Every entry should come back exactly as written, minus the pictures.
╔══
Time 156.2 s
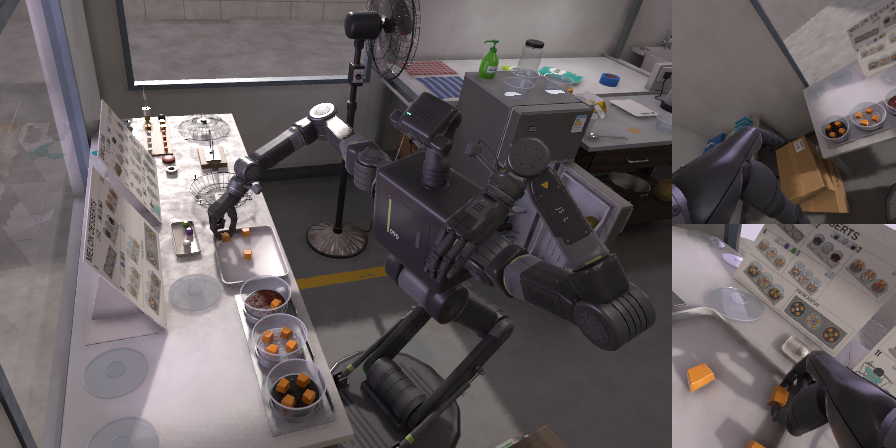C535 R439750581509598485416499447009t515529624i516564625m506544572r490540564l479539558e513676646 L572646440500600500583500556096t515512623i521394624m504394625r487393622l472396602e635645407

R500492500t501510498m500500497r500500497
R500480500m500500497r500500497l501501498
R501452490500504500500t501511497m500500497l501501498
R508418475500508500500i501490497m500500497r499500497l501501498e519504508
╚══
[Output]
Time 156.2 s
C535 R439750581509598485416499447009t515529624i516564625m506544572r490540564l479539558e513676646 L572646440500600500583500556096t515512623i521394624m504394625r487393622l472396602e635645407

R500492500t501510498m500500497r500500497
R500480500m500500497r500500497l501501498
R501452490500504500500t501511497m500500497l501501498
R508418475500508500500i501490497m500500497r499500497l501501498e519504508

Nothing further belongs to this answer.